Flame retardants are chemical substances added to plastics, textiles, wood, resins, and coatings to make them less flammable or to prevent the spread of flames. They are generally classified into reactive, additive, halogenated, and halogen-free flame retardants. Most are compounds containing nitrogen, phosphorus, antimony, iodine, chlorine, bromine, boron, aluminum, silicon, or platinum. The most commonly used and important are compounds containing phosphorus, bromine, chlorine, iodine, and aluminum. Examples of halogen-free flame retardants include aluminum hypophosphite, diethylaluminum hypophosphite, ammonium polyphosphate, aluminum hydroxide, and red phosphorus. Halogenated flame retardants include decabromodiphenyl ethane, octabromoether, and tetrabromobisphenol A. The mechanism of action of flame retardants can be explained from the following aspects:

1. At combustion temperatures, flame retardants form a non-combustible protective film that covers the material, isolating it from air and thus achieving flame retardancy. On the one hand, some flame retardants decompose at combustion temperatures into a non-volatile, non-oxidizing glassy film that covers the surface of materials, isolating them from air (or oxygen) and reflecting heat away or reducing thermal conductivity, thus achieving a flame-retardant effect. Examples include halogen-free PP flame retardants, halogenated phosphorus, boric acid, and hydrated borates. On the other hand, some flame retardants dehydrate and carbonize the material surface at combustion temperatures, forming a porous, heat-insulating coke layer, thereby preventing heat conduction and achieving a flame-retardant effect. Examples include aluminum hypophosphite, red phosphorus-treated cellulose, and ammonium salt flame retardants.
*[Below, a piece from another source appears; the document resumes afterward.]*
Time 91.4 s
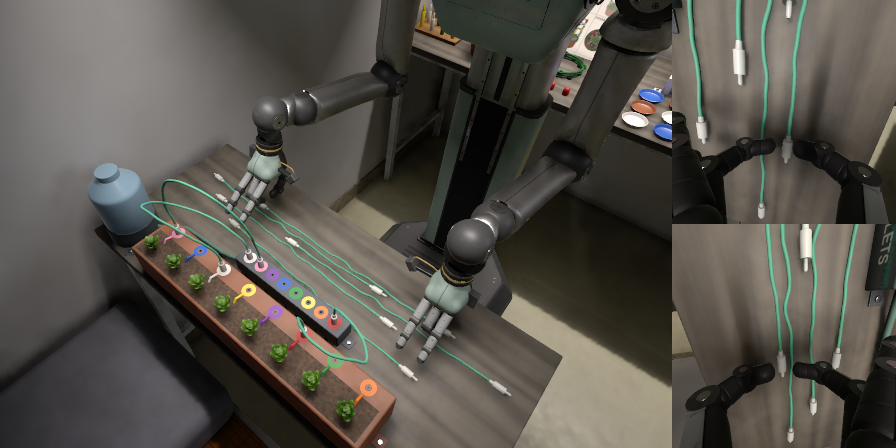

2. The decomposition products of some flame retardants readily react with active free radicals, reducing the concentration of certain free radicals and disrupting the crucial chain reactions in combustion. For example, the non-flammable gas HX produced by the decomposition of halogenated flame retardants at combustion temperatures can react with the active free radical HO. during combustion, breaking the free radical chain reaction and achieving flame retardancy.

3. Some flame retardants can immediately decompose at moderate temperatures to release non-flammable gases, diluting flammable gases and preventing combustion. For example, organic halogenated flame retardants release the non-flammable gas HX upon heating. Halogenated flame retardants such as bromine and chlorine decompose at high temperatures to generate HBr/HCl, which captures combustion-active free radicals (HO・, H・, O・), terminating the chain reaction; simultaneously, HX is a non-flammable heavy gas that covers and dilutes O₂ on the surface.

4. Some flame retardants decompose violently at high temperatures, absorbing a large amount of heat energy, lowering the ambient temperature, and thus preventing further combustion, such as aluminum hydroxide and magnesium hydroxide.

Flame retardants block the combustion cycle from multiple dimensions through five mechanisms: gas-phase chain scission, condensed-phase char formation, endothermic cooling, dilution and inertness, and synergistic enhancement. Halogen-free (phosphorus, nitrogen, silicon, metal hydroxides) is the mainstream direction, taking into account the needs of flame retardancy, environmental protection, and smoke suppression.